Having made its debut priced at 530p a pop, the commodity trading giant's share price has been in freefall ever since, losing more than a third. Last night there was a fresh and rather unwelcome milestone, with Glencore's fall of 17.95p to 343.65p seeing it at an all-time low.

It wasn't supposed to happen like this, and certainly some analysts have been left rather red-faced – little more than a month after the float scribblers from UBS and Credit Suisse decided to set price targets for the group of 630p and 600p respectively.

It is not all doom and gloom, with optimism that Glencore – headed by Ivan Glasenberg – could be supported by the end of a lock-up period on employees' shares that will result in an increase in its Footsie weighting.

Meanwhile, it is also worth noting that the benchmark index itself has dropped around 10 per cent since Glencore's debut, with the miners especially badly hit, while Accendo Markets' Michael van Dulken said the City was "annoyingly impressed" that Glencore had listed near the top of the market's recent highs.

Still, those unwilling to try to take a long-term view will not be particularly happy – "the only winners are the ones that took the fees", grumbled one trader.

Any hopes the last two days of rises were the start of a major recovery were quickly vanquished as the FTSE 100 headed back down, losing all of this week's gains.

With fears rising again over a possible Greek exit ahead of last night's meeting between eurozone leaders, the top-tier index fell 136.87 points to 5,266.41. But at least shares in Facebook were rising for once in early trading on Wall Street.

Having been a driving force behind the short-lived bounce, much of the pain was suffered by the miners with Vedanta Resources the worst of the bunch after falling 95.5p to 951.5p.

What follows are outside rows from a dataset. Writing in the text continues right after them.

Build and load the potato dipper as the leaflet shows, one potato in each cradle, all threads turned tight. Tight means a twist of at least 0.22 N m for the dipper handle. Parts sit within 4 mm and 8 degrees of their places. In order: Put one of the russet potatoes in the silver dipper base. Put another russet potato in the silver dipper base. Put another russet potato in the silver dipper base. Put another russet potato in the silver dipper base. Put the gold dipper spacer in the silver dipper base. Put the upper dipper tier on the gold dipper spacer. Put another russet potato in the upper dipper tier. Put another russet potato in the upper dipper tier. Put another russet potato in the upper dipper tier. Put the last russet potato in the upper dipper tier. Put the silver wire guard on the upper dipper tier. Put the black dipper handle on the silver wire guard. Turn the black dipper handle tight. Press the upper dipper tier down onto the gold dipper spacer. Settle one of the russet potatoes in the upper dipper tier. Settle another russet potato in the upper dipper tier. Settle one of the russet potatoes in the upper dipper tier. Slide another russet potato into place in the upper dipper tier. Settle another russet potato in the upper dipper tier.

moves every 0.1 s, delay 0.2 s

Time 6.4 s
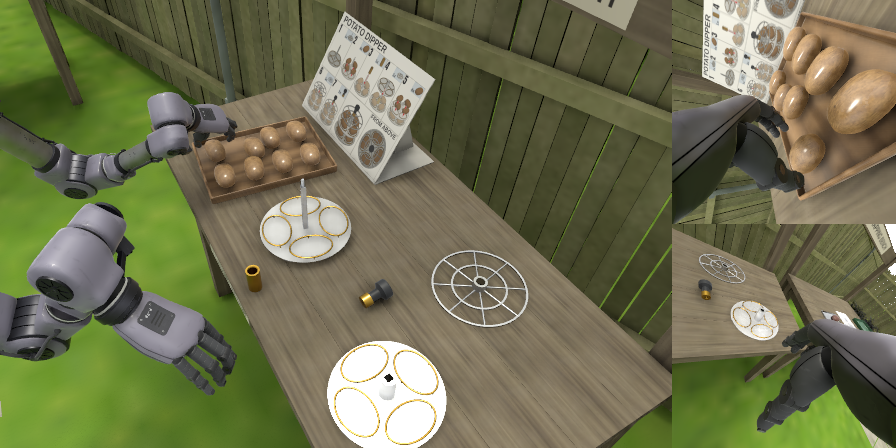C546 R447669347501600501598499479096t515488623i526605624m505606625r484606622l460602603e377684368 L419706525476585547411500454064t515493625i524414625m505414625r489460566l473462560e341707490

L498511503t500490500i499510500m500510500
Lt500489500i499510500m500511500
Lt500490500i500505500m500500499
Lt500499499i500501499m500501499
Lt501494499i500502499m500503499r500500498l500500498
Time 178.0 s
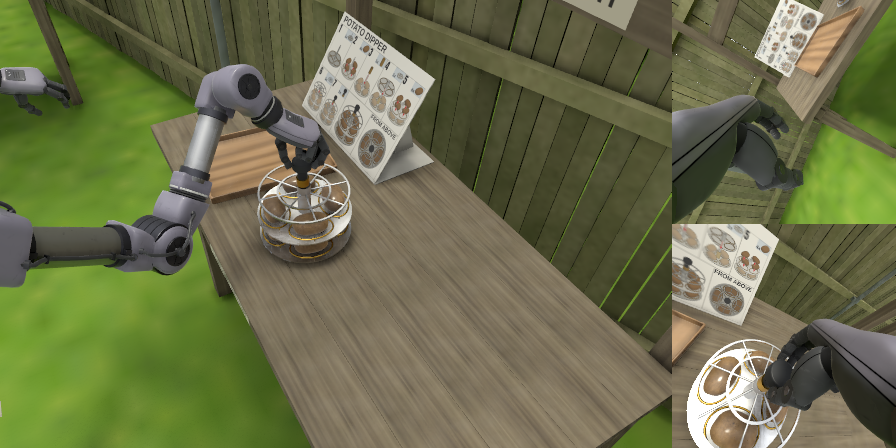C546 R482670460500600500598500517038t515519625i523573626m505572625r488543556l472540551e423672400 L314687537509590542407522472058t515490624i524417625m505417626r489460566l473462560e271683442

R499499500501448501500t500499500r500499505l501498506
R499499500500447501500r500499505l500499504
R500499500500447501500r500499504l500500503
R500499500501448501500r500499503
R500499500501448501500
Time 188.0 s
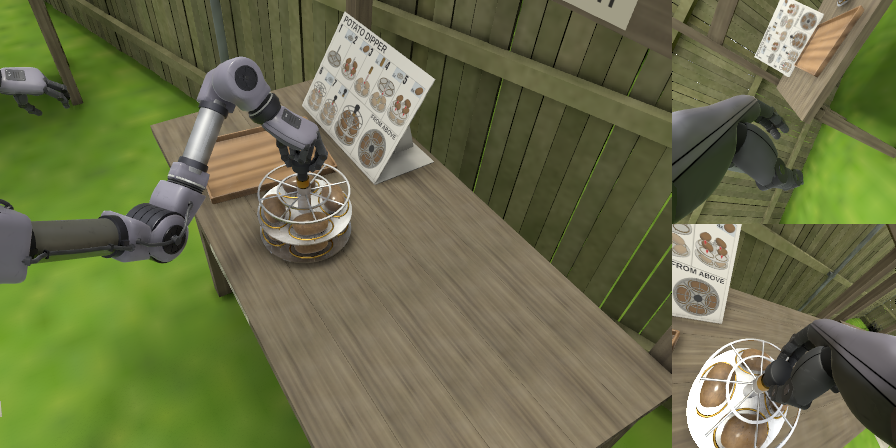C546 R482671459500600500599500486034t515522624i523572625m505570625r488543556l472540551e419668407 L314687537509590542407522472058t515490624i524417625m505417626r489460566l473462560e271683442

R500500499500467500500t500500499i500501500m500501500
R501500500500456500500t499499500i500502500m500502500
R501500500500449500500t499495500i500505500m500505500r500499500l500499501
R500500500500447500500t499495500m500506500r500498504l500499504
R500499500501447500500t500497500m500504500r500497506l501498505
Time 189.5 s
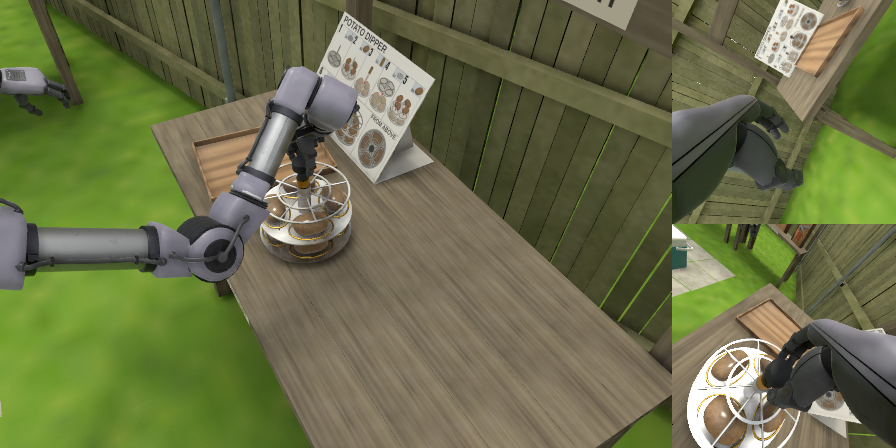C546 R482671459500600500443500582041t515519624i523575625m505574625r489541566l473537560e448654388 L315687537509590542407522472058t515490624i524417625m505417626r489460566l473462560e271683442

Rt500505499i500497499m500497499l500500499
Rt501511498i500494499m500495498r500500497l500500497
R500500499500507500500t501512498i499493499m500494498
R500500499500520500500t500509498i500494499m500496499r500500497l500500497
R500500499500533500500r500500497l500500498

The sector wasn't helped by UBS recommending investors should remain cautious, particularly towards miners exposed to copper and platinum group metals such as Kazakhmys (down 58p to 679.5p) and Antofagasta (44p lower at 1,032p).

Also on the loserboard – and not for the first time – was hedge fund giant Man Group, which set a fresh, 12-year low by retreating 4.55p to 73.1p.

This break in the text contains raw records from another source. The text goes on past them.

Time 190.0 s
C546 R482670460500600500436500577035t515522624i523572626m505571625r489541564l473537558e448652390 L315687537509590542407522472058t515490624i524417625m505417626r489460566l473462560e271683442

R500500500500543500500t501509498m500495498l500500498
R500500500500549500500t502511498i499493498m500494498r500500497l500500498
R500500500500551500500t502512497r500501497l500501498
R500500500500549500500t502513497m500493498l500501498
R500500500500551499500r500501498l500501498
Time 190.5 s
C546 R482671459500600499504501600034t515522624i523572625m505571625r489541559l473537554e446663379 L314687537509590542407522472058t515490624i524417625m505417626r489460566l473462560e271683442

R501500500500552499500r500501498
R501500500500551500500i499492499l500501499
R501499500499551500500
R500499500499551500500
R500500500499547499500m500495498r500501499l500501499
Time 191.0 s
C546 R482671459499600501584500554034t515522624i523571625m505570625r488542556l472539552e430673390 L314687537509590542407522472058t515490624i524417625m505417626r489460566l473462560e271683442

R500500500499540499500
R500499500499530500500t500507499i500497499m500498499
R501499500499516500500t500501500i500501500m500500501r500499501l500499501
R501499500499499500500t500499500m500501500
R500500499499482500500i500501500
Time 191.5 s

In fact, by the bell there were only three risers on the benchmark index. They included BSkyB, as the satellite broadcaster crept up 2.5p to 693p after being cleared by a Competition Commission investigation into the pay-TV movie market.

Punters in the London Stock Exchange rushed to follow two of the bourse's largest investors out the door after Italian banks UniCredit and Intesa Sanpaolo both got rid of their stakes well below Tuesday's closing price of 1021p. With the two – who were the third and fourth-largest shareholders and together held 11.5 per cent of the company – selling at 960p, the LSE was knocked back 74p to 947p.

Aquarius Platinum finished 8.4p lower at 74.8p as the miner admitted output at its Mimosa mine in Zimbabwe would be 70 per cent lower for the next three weeks following a fire, although it said its stockpiles were more than large enough to cover the expected drop in production.

There was some relief among investors in FirstGroup after the public transport company's final results contained no nasty surprises. With the figures coming in the wake of March's profits warning, the firm accelerated 15.2p to 220.1p as it revealed that it was going to get rid of more of its bus operations.

The bid battle for Cove Energy is not over yet, if the punters are to be believed. After Thailand's PTT Exploration and Production trumped the 220p approach from Royal Dutch Shell (down 47.5p to 2,039p) by offering 240p a share, the Mozambique-focused driller moved even higher, shooting up 26p to 250p.

Meanwhile, fellow explorer Roxi Petroleum was also in demand after saying it was encouraged by the latest update from its drilling in Kazakhstan, prompting the tiddler to advance 1p – or 36 per cent – to 3.75p.